What will be the lifetime of AVX512? There have been many similar extensions before it. So it's a great result, but heavily marked by the target platform. I have the hope that RISC-V vector extensions will prove to be the more durable substrate to develop on, and a result there would be much more relevant for the future.
AVX-512, originally called the "Larrabee New Instructions" has been the only decent vector extension of the Intel-AMD ISA, which has been coherently planned instead of being a heap of more or less randomly chosen instructions, each being thought to be useful to accelerate some particular benchmark or a certain workload of one of the big customers.
MMX (Pentium MMX, 1997) sucked badly (because in designing it ease of implementation was prioritized over usefulness), SSE (Pentium III, 1999) was much worse than the simultaneously launched Motorola AltiVec, and AVX (Sandy Bridge, 2011) was much worse than the simultaneously developed Larrabee New Instructions (despite the fact that Sandy Bridge was developed by the A-team, while Larrabee was developed by the C- or D-team, which however had hired competent consultants from outside Intel, experienced in programming games and graphic applications).

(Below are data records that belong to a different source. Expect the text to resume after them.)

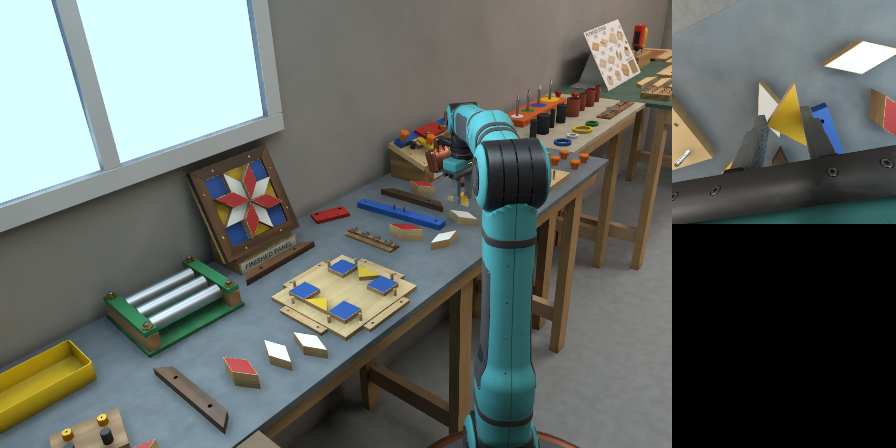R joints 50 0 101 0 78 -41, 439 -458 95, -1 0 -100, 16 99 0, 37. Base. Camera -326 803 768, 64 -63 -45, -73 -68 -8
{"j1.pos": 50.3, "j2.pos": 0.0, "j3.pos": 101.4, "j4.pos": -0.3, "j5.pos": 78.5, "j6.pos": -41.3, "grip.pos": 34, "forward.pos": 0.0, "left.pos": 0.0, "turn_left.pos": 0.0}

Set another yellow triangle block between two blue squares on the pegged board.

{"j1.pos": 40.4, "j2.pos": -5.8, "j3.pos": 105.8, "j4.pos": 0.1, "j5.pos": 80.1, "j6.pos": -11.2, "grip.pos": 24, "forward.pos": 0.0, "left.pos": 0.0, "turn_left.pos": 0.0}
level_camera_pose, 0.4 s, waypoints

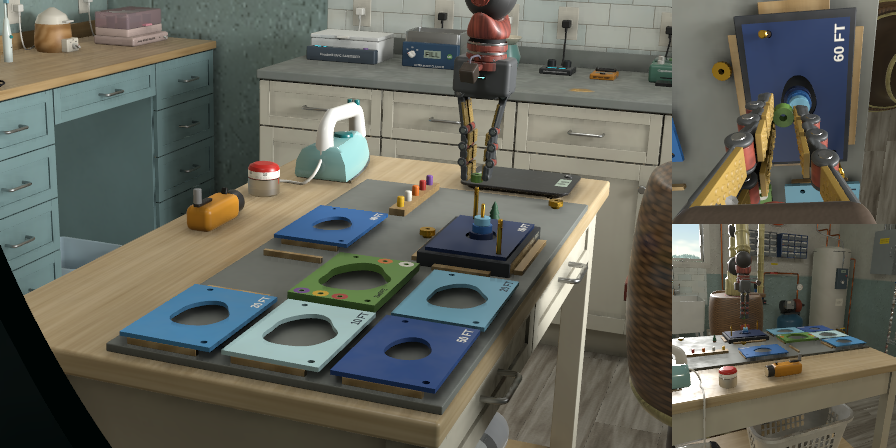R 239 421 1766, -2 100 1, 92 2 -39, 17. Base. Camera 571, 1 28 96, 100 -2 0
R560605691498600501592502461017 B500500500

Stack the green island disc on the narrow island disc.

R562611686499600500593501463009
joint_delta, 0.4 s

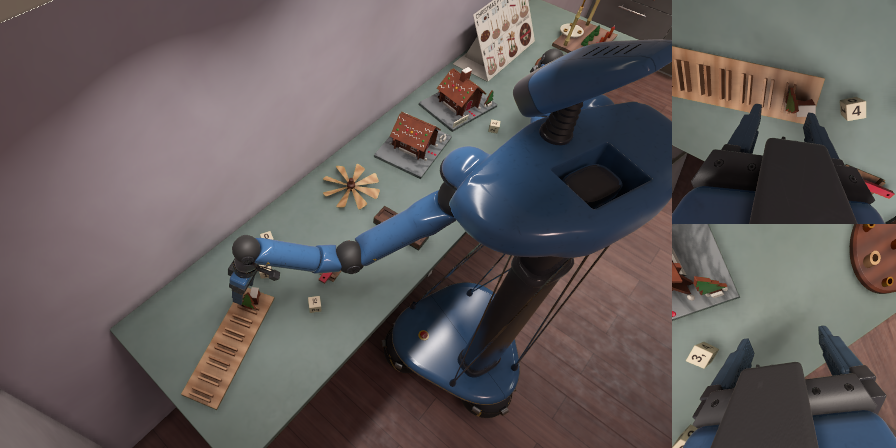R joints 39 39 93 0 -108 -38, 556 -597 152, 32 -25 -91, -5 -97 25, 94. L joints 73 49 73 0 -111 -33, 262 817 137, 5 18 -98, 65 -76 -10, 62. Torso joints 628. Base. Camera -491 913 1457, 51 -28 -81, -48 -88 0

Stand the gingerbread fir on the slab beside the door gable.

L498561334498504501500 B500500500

AVX-512 is for now better than any competitive vector ISA, both in the achievable energy efficiency and in the achievable performance. Obviously, it is possible that some future Aarch64 (Arm) or even RISC-V CPUs will change this, by implementing wider registers and execution units and by adding any missing operations.
The SME ISA extension (Scalable Matrix Extension), which is available in the latest Apple CPUs and in the current 2026 generation of Arm C1 CPUs, has the potential to be more efficient than AVX-512, exploiting the fact that the current Intel AMX ISA is intended only for ML/AI and not also for general-purpose computing. Nonetheless this may happen only in a rather distant future, because neither Apple nor Qualcomm nor Arm seem interested to make products suitable for the needs of technical and scientific computing, like Intel and AMD. Because of that, in the existing CPUs with SME the ratio between SME execution units and the general-purpose CPU cores is low, resulting in a low total throughput.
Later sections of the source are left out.